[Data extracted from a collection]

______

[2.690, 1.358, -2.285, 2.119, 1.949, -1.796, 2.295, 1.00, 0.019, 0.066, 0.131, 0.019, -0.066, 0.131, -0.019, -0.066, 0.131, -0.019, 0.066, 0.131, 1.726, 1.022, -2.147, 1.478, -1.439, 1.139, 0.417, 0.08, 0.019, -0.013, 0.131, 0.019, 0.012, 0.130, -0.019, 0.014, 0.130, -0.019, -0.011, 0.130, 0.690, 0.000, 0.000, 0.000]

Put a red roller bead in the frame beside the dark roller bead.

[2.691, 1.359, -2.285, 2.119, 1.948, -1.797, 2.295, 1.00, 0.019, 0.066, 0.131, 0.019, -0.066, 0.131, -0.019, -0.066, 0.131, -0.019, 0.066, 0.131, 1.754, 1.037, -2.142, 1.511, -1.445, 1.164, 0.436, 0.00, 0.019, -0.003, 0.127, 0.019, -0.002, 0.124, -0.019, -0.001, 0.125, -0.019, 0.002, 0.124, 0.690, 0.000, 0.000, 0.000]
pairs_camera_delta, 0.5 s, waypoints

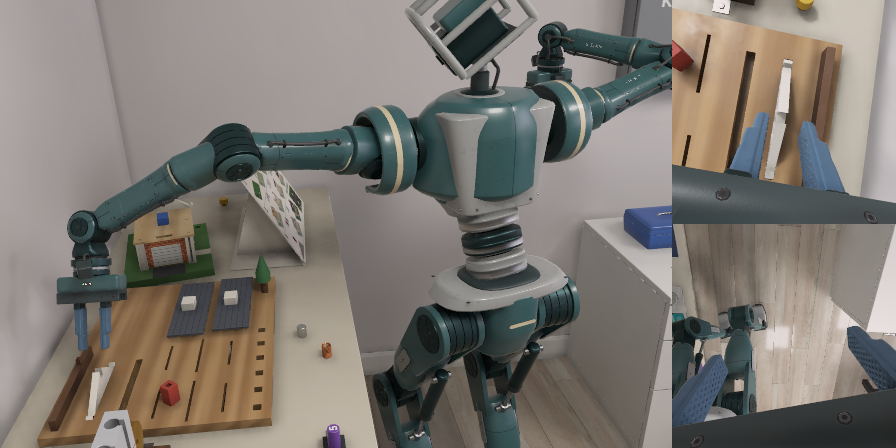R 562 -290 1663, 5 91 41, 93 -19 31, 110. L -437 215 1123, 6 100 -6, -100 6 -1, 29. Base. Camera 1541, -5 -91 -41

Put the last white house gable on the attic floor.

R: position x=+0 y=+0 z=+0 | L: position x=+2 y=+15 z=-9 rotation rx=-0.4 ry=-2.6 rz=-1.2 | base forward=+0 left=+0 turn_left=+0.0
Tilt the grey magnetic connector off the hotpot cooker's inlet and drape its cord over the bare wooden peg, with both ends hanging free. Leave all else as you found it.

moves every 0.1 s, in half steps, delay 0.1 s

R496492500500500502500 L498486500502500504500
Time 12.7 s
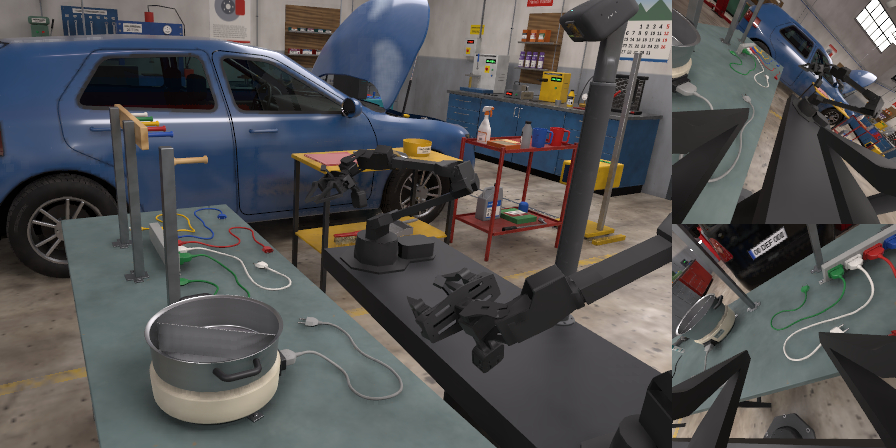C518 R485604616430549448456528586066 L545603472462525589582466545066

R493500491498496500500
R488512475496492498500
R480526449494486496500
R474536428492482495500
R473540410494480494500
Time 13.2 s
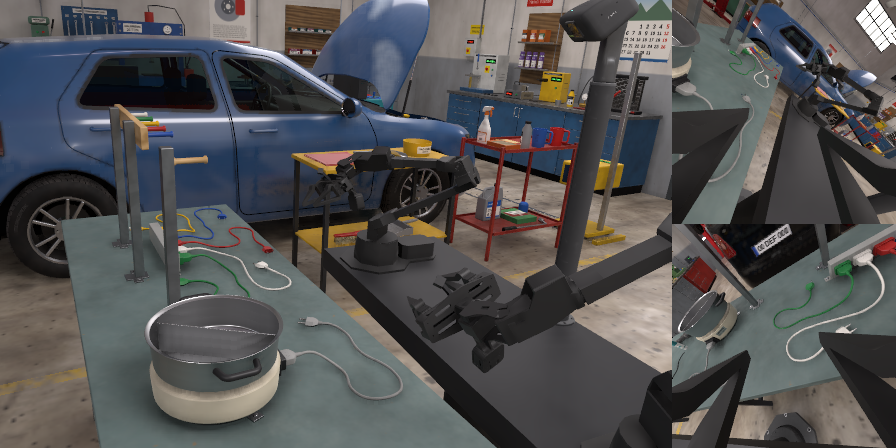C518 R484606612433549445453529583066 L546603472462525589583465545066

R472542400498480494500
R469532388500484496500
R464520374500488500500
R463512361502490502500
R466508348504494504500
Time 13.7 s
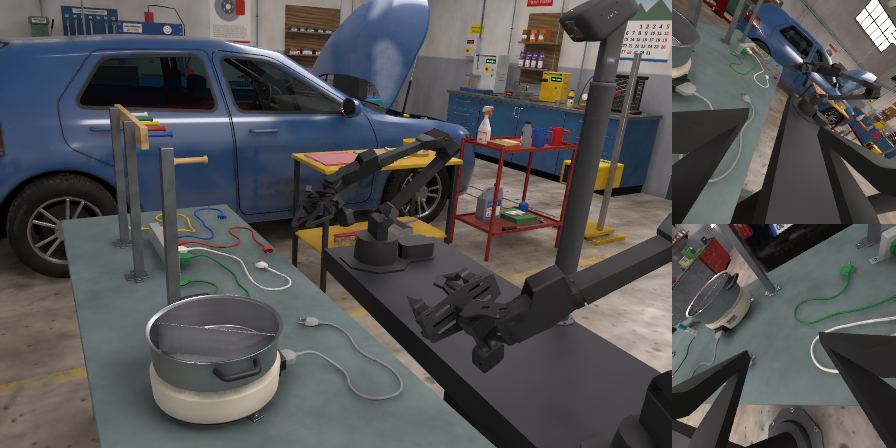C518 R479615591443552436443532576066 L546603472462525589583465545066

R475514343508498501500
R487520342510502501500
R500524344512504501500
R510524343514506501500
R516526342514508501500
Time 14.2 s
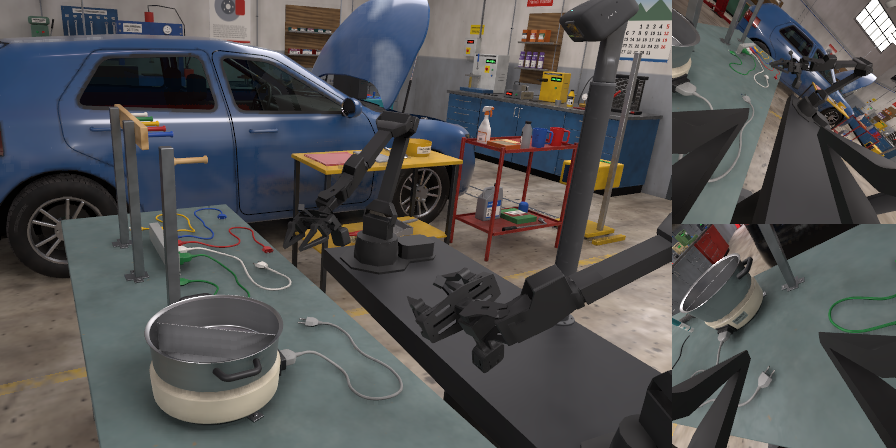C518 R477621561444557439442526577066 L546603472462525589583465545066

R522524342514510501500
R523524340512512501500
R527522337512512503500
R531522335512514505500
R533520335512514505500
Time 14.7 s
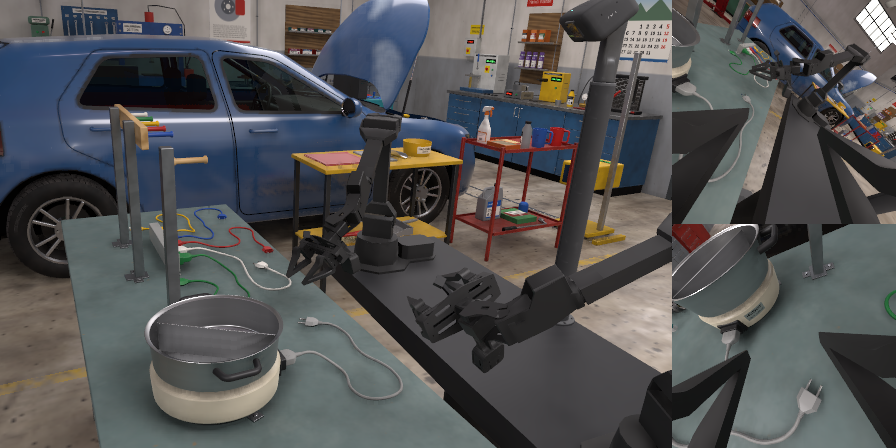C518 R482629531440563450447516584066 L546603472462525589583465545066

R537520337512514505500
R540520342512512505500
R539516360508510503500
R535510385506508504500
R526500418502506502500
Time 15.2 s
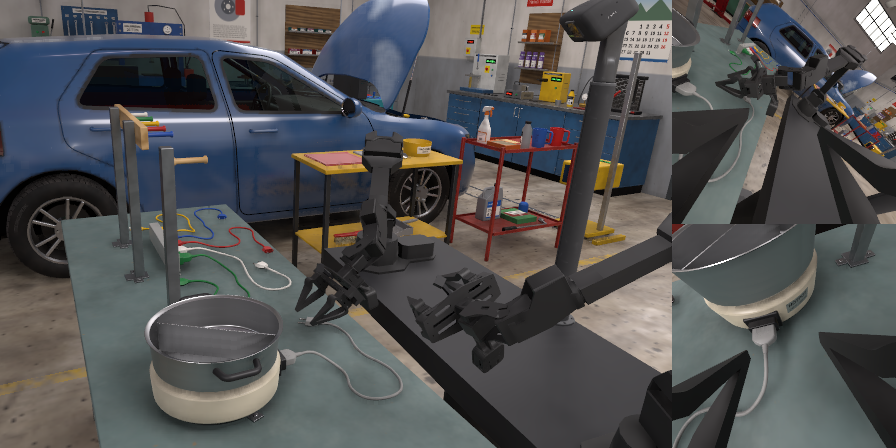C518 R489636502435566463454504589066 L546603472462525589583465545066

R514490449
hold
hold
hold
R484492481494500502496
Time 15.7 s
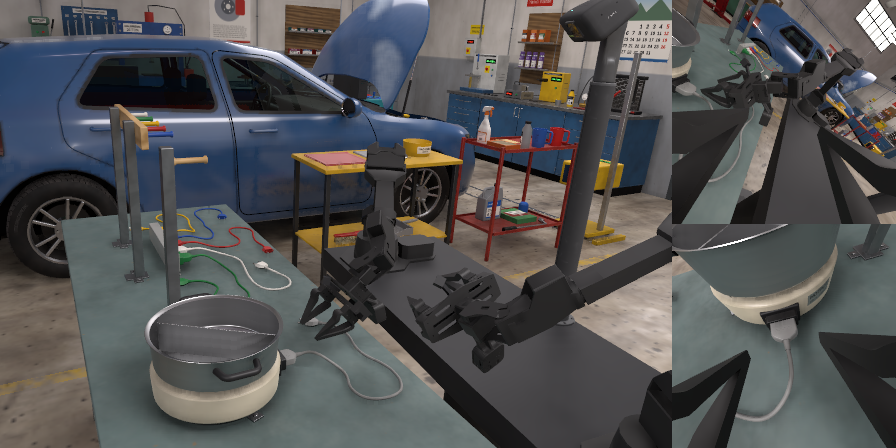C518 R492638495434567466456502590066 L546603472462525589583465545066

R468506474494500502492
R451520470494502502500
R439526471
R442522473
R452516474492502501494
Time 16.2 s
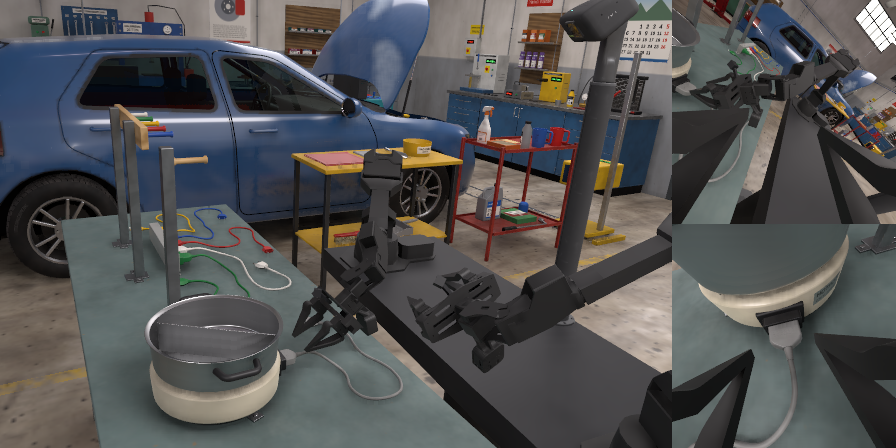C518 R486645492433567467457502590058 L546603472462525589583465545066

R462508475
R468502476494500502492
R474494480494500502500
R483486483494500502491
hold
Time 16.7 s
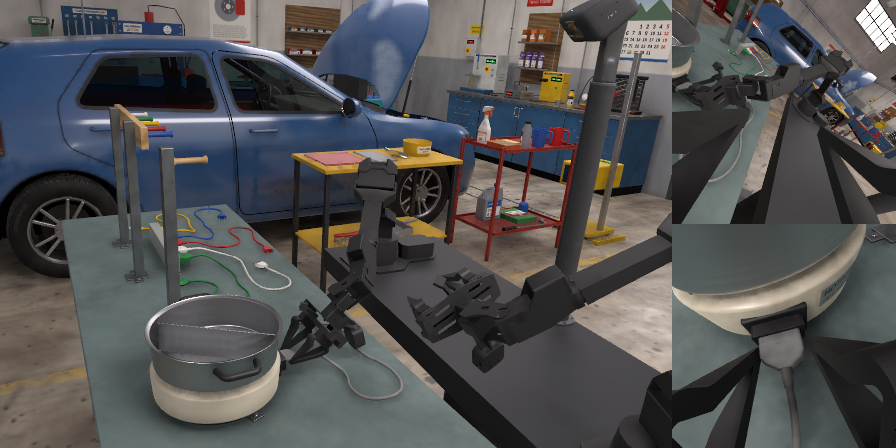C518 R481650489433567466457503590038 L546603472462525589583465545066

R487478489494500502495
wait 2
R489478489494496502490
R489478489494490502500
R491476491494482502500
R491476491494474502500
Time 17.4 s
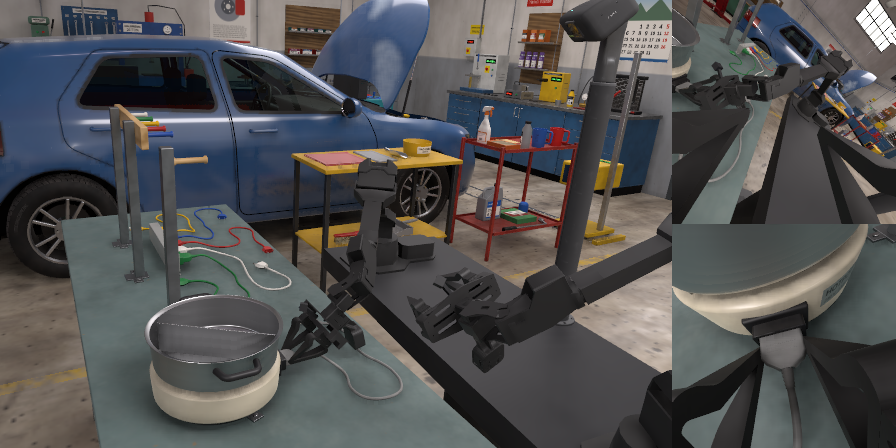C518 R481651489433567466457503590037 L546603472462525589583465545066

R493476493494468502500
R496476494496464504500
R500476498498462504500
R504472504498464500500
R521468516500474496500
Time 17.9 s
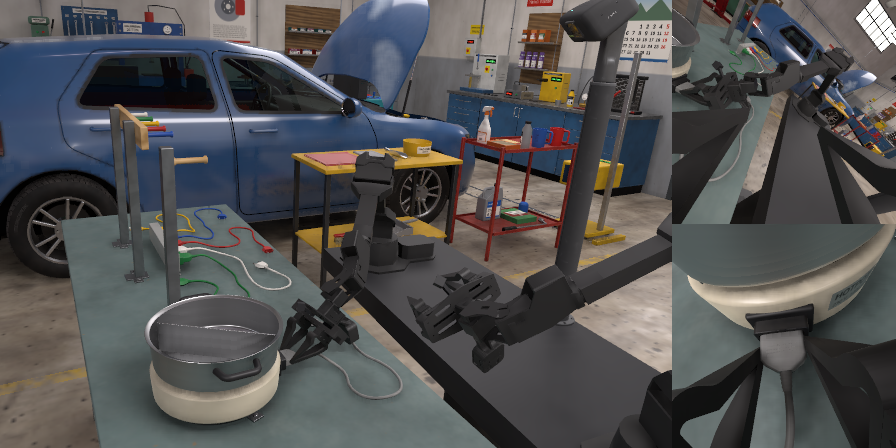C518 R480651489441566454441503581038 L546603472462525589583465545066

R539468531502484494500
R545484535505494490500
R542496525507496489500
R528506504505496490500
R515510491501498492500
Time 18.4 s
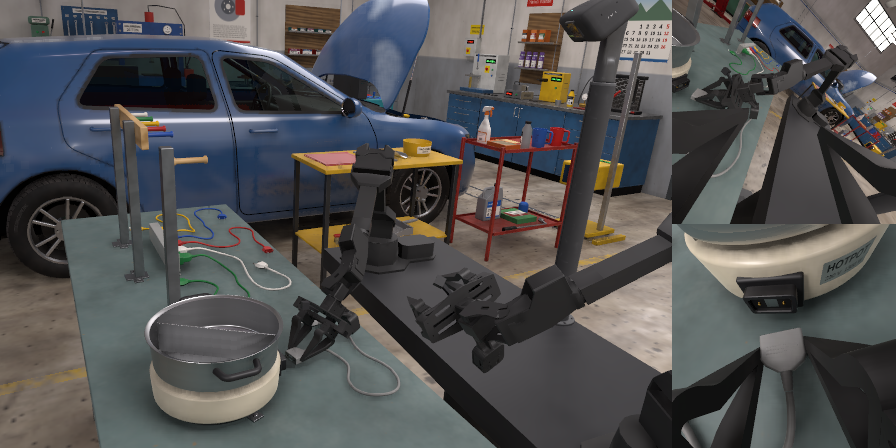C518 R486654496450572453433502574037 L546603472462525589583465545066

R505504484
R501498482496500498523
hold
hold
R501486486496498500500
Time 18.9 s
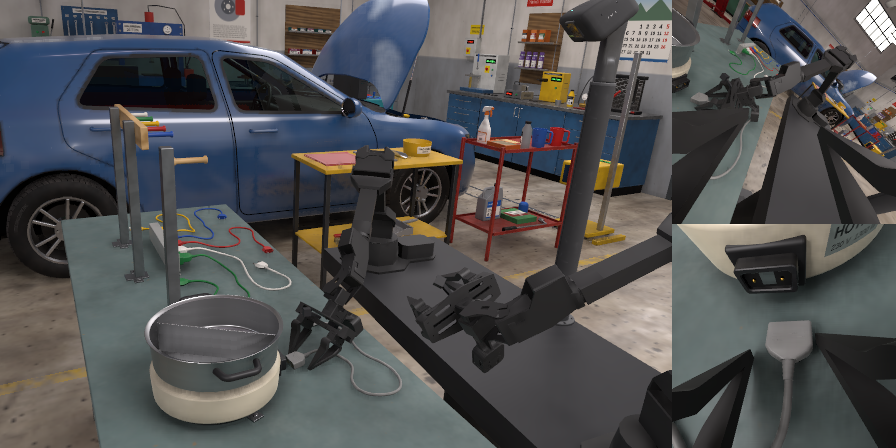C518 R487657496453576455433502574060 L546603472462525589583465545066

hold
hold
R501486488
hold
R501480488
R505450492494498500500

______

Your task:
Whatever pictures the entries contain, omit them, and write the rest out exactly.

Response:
[2.690, 1.358, -2.285, 2.119, 1.949, -1.796, 2.295, 1.00, 0.019, 0.066, 0.131, 0.019, -0.066, 0.131, -0.019, -0.066, 0.131, -0.019, 0.066, 0.131, 1.726, 1.022, -2.147, 1.478, -1.439, 1.139, 0.417, 0.08, 0.019, -0.013, 0.131, 0.019, 0.012, 0.130, -0.019, 0.014, 0.130, -0.019, -0.011, 0.130, 0.690, 0.000, 0.000, 0.000]

Put a red roller bead in the frame beside the dark roller bead.

[2.691, 1.359, -2.285, 2.119, 1.948, -1.797, 2.295, 1.00, 0.019, 0.066, 0.131, 0.019, -0.066, 0.131, -0.019, -0.066, 0.131, -0.019, 0.066, 0.131, 1.754, 1.037, -2.142, 1.511, -1.445, 1.164, 0.436, 0.00, 0.019, -0.003, 0.127, 0.019, -0.002, 0.124, -0.019, -0.001, 0.125, -0.019, 0.002, 0.124, 0.690, 0.000, 0.000, 0.000]
pairs_camera_delta, 0.5 s, waypoints

R 562 -290 1663, 5 91 41, 93 -19 31, 110. L -437 215 1123, 6 100 -6, -100 6 -1, 29. Base. Camera 1541, -5 -91 -41

Put the last white house gable on the attic floor.

R: position x=+0 y=+0 z=+0 | L: position x=+2 y=+15 z=-9 rotation rx=-0.4 ry=-2.6 rz=-1.2 | base forward=+0 left=+0 turn_left=+0.0
Tilt the grey magnetic connector off the hotpot cooker's inlet and drape its cord over the bare wooden peg, with both ends hanging free. Leave all else as you found it.

moves every 0.1 s, in half steps, delay 0.1 s

R496492500500500502500 L498486500502500504500
Time 12.7 s
C518 R485604616430549448456528586066 L545603472462525589582466545066

R493500491498496500500
R488512475496492498500
R480526449494486496500
R474536428492482495500
R473540410494480494500
Time 13.2 s
C518 R484606612433549445453529583066 L546603472462525589583465545066

R472542400498480494500
R469532388500484496500
R464520374500488500500
R463512361502490502500
R466508348504494504500
Time 13.7 s
C518 R479615591443552436443532576066 L546603472462525589583465545066

R475514343508498501500
R487520342510502501500
R500524344512504501500
R510524343514506501500
R516526342514508501500
Time 14.2 s
C518 R477621561444557439442526577066 L546603472462525589583465545066

R522524342514510501500
R523524340512512501500
R527522337512512503500
R531522335512514505500
R533520335512514505500
Time 14.7 s
C518 R482629531440563450447516584066 L546603472462525589583465545066

R537520337512514505500
R540520342512512505500
R539516360508510503500
R535510385506508504500
R526500418502506502500
Time 15.2 s
C518 R489636502435566463454504589066 L546603472462525589583465545066

R514490449
hold
hold
hold
R484492481494500502496
Time 15.7 s
C518 R492638495434567466456502590066 L546603472462525589583465545066

R468506474494500502492
R451520470494502502500
R439526471
R442522473
R452516474492502501494
Time 16.2 s
C518 R486645492433567467457502590058 L546603472462525589583465545066

R462508475
R468502476494500502492
R474494480494500502500
R483486483494500502491
hold
Time 16.7 s
C518 R481650489433567466457503590038 L546603472462525589583465545066

R487478489494500502495
wait 2
R489478489494496502490
R489478489494490502500
R491476491494482502500
R491476491494474502500
Time 17.4 s
C518 R481651489433567466457503590037 L546603472462525589583465545066

R493476493494468502500
R496476494496464504500
R500476498498462504500
R504472504498464500500
R521468516500474496500
Time 17.9 s
C518 R480651489441566454441503581038 L546603472462525589583465545066

R539468531502484494500
R545484535505494490500
R542496525507496489500
R528506504505496490500
R515510491501498492500
Time 18.4 s
C518 R486654496450572453433502574037 L546603472462525589583465545066

R505504484
R501498482496500498523
hold
hold
R501486486496498500500
Time 18.9 s
C518 R487657496453576455433502574060 L546603472462525589583465545066

hold
hold
R501486488
hold
R501480488
R505450492494498500500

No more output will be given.